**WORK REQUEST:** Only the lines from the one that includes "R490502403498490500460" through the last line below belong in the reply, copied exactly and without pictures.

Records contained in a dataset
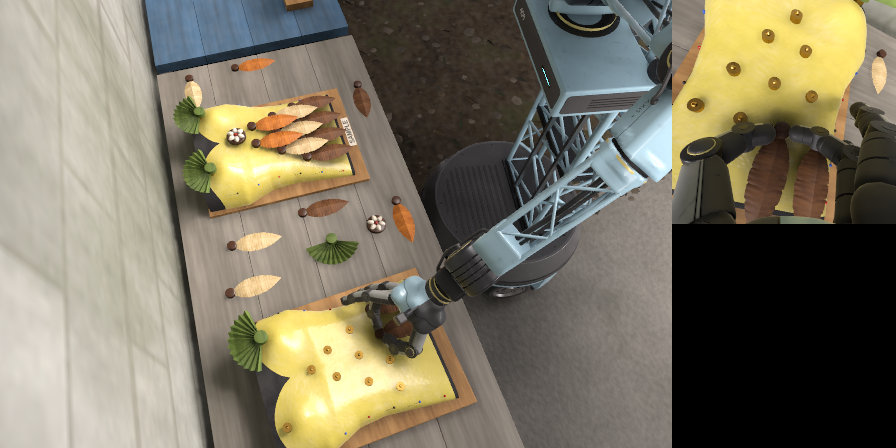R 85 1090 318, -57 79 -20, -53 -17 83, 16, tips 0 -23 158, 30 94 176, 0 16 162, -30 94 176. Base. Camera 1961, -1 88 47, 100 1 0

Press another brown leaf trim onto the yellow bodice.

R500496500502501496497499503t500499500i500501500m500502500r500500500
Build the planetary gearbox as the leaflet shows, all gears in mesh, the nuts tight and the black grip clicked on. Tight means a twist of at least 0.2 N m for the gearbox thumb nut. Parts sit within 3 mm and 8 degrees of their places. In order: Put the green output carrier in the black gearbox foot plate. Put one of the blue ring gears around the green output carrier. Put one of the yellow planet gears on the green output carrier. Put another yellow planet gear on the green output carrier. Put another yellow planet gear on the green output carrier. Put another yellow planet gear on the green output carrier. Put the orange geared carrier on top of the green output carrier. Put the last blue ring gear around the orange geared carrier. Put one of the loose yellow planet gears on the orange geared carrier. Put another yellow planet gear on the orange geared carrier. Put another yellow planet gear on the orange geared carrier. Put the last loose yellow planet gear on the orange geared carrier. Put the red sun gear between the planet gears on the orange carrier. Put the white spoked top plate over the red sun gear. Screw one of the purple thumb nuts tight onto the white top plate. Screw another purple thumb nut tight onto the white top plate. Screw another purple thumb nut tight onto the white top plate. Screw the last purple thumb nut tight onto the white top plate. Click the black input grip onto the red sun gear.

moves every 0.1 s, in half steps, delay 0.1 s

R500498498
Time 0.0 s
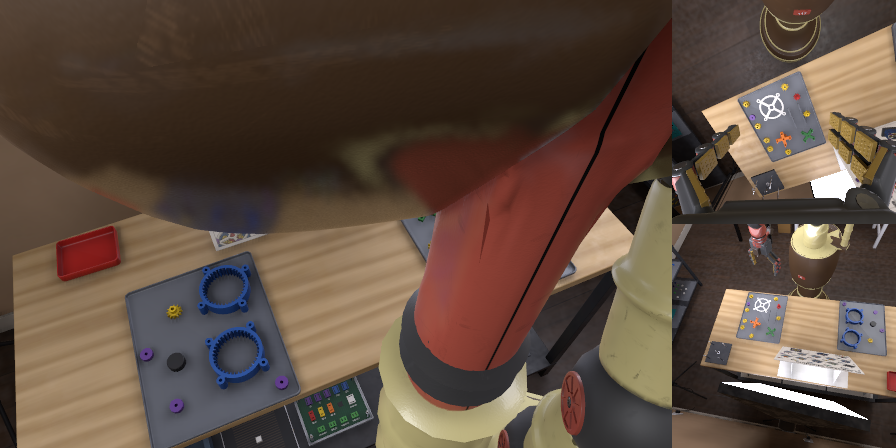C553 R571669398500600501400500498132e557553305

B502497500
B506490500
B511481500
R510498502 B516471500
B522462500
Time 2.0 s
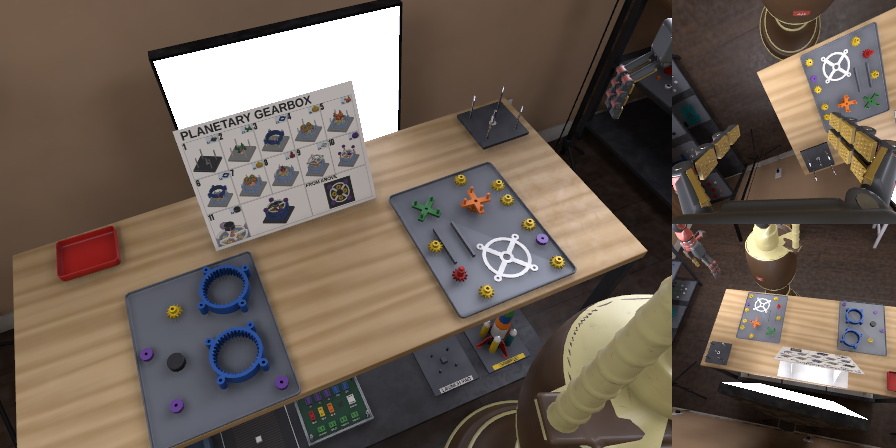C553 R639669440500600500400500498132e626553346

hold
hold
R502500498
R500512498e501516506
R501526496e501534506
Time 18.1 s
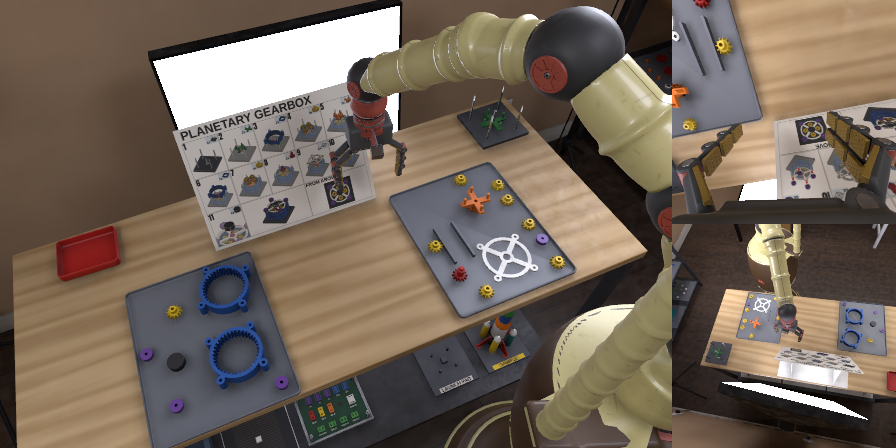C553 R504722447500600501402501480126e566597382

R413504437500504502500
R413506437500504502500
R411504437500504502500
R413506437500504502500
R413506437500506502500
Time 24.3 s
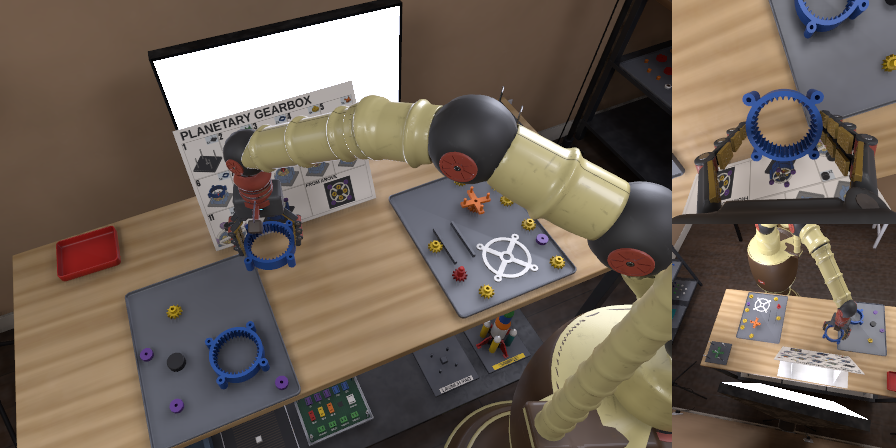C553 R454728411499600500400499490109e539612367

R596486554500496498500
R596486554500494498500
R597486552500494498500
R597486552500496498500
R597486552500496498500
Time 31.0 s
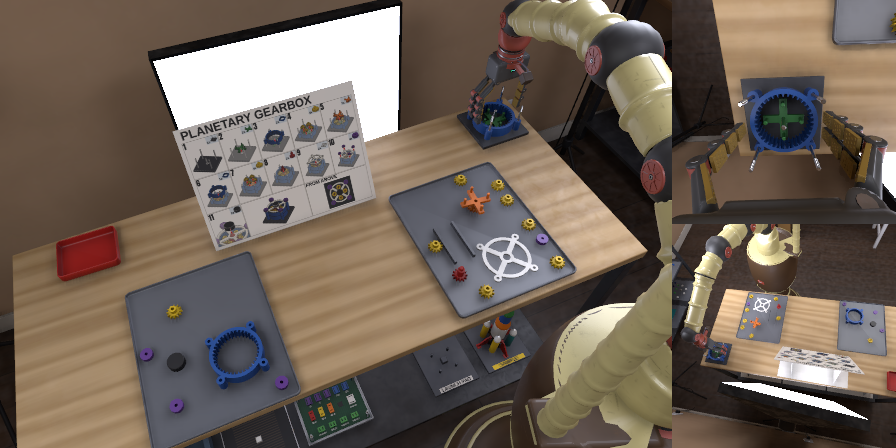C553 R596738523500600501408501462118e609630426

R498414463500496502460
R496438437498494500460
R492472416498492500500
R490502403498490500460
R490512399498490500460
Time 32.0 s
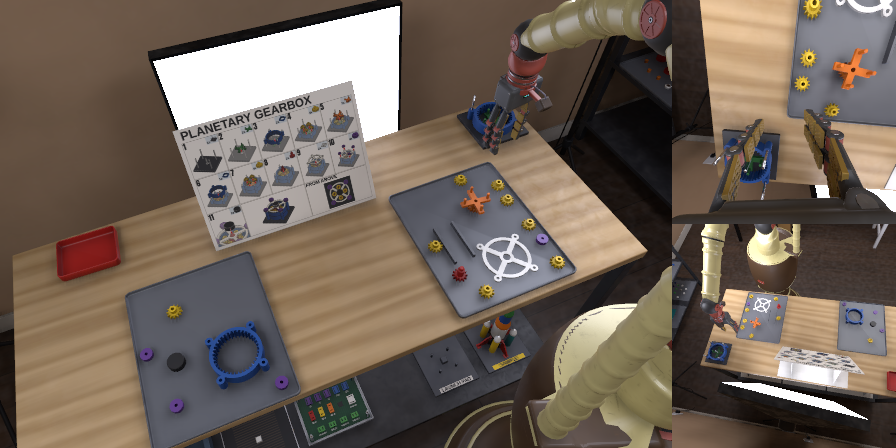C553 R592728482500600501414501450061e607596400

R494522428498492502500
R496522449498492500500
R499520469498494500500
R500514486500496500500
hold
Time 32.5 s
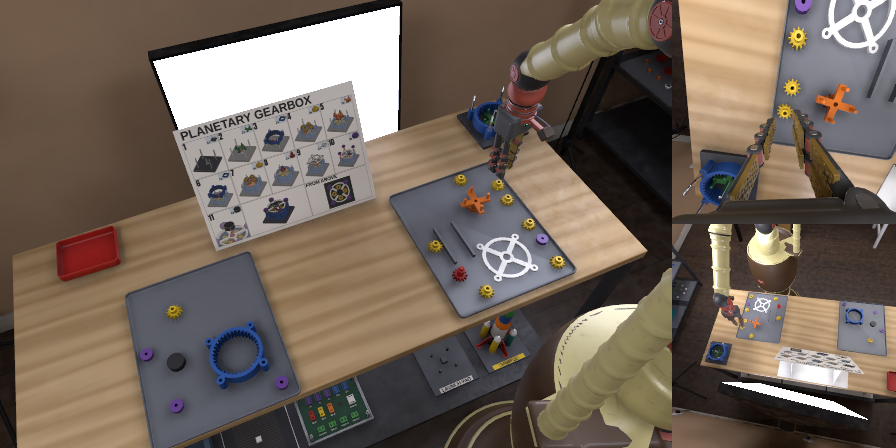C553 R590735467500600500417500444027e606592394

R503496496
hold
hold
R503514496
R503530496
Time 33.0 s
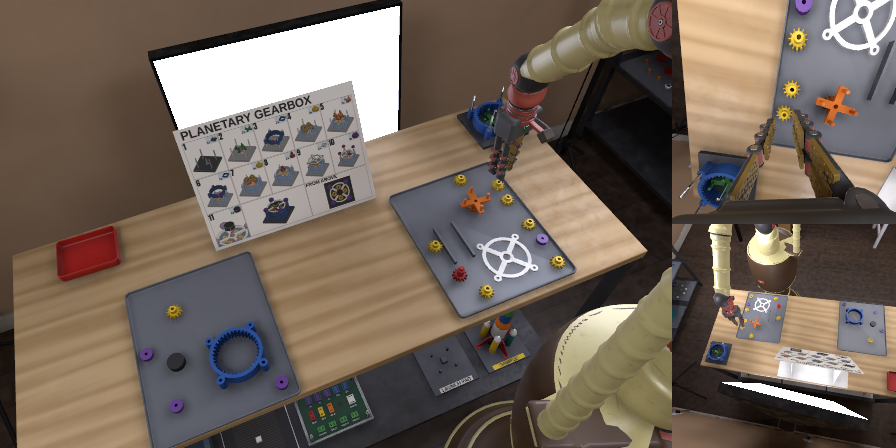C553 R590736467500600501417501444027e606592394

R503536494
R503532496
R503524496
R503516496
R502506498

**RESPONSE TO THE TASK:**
R490502403498490500460
R490512399498490500460
Time 32.0 s
C553 R592728482500600501414501450061e607596400

R494522428498492502500
R496522449498492500500
R499520469498494500500
R500514486500496500500
hold
Time 32.5 s
C553 R590735467500600500417500444027e606592394

R503496496
hold
hold
R503514496
R503530496
Time 33.0 s
C553 R590736467500600501417501444027e606592394

R503536494
R503532496
R503524496
R503516496
R502506498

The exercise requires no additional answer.